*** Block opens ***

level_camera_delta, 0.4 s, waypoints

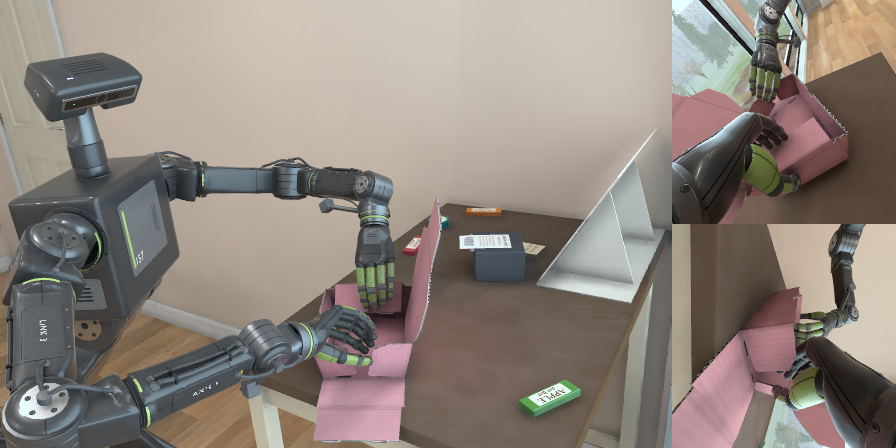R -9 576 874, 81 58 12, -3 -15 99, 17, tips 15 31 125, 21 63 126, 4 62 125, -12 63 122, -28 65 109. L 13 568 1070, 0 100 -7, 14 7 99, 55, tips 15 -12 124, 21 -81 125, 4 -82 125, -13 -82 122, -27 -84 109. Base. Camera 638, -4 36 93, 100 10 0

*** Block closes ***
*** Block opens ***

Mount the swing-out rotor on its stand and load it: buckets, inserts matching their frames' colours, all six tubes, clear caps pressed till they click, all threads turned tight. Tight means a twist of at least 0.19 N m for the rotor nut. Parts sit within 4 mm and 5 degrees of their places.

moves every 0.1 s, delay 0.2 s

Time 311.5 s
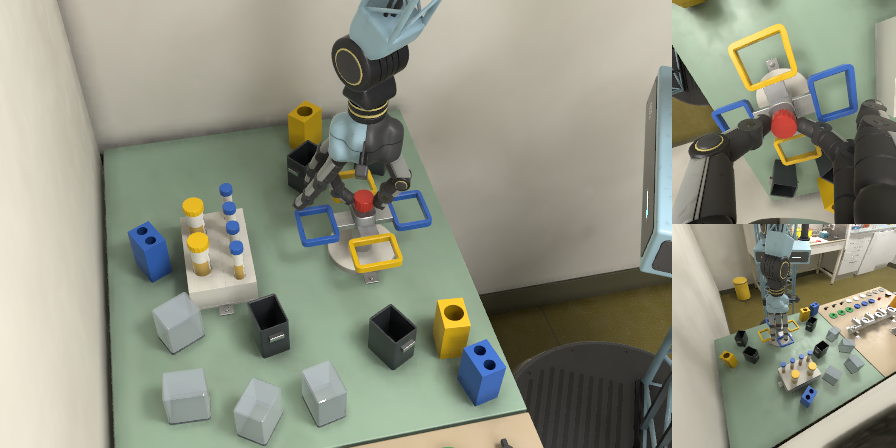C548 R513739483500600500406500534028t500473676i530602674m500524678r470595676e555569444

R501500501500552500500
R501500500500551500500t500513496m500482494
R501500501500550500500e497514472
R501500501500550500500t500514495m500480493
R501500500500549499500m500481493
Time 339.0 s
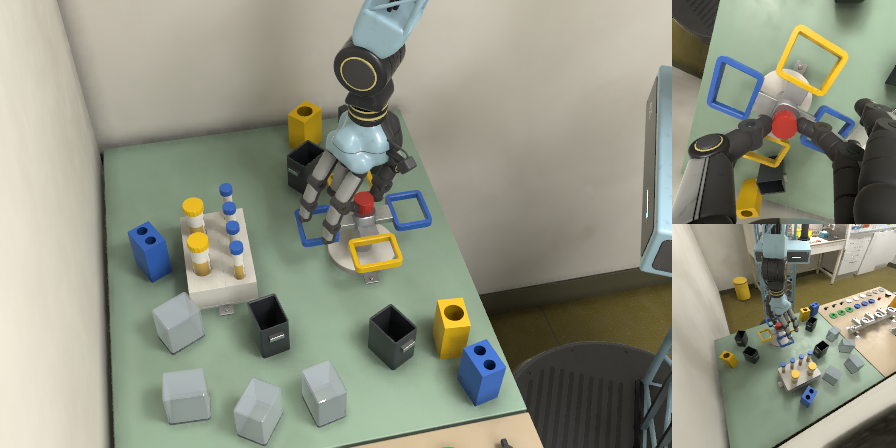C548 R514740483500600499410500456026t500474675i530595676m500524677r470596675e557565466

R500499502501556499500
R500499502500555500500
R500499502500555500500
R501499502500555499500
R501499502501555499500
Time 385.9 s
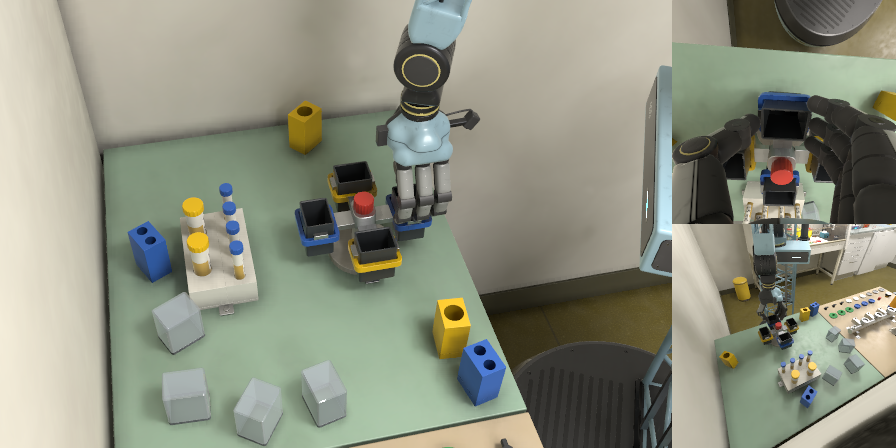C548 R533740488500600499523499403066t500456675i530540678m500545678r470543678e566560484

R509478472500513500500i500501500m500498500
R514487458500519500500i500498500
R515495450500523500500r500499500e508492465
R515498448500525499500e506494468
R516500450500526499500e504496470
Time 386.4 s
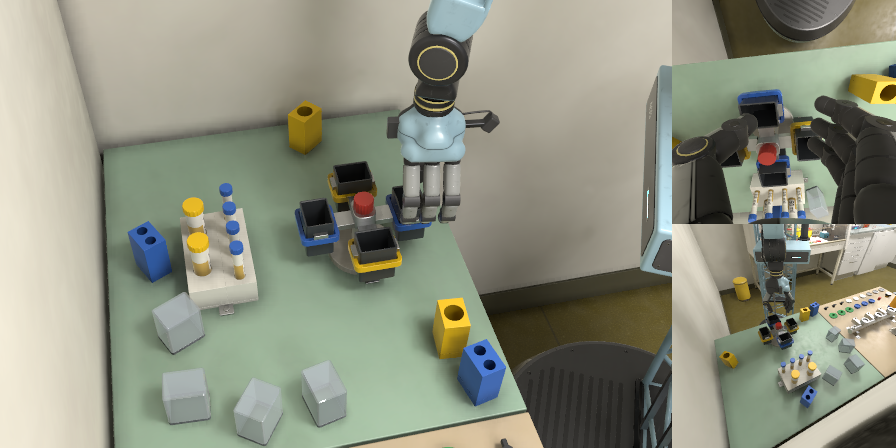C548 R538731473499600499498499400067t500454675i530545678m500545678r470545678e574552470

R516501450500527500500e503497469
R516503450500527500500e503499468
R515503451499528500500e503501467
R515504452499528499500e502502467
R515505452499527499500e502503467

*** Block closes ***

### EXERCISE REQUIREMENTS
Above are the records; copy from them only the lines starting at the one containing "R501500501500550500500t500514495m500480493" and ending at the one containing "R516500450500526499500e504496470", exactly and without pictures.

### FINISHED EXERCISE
R501500501500550500500t500514495m500480493
R501500500500549499500m500481493
Time 339.0 s
C548 R514740483500600499410500456026t500474675i530595676m500524677r470596675e557565466

R500499502501556499500
R500499502500555500500
R500499502500555500500
R501499502500555499500
R501499502501555499500
Time 385.9 s
C548 R533740488500600499523499403066t500456675i530540678m500545678r470543678e566560484

R509478472500513500500i500501500m500498500
R514487458500519500500i500498500
R515495450500523500500r500499500e508492465
R515498448500525499500e506494468
R516500450500526499500e504496470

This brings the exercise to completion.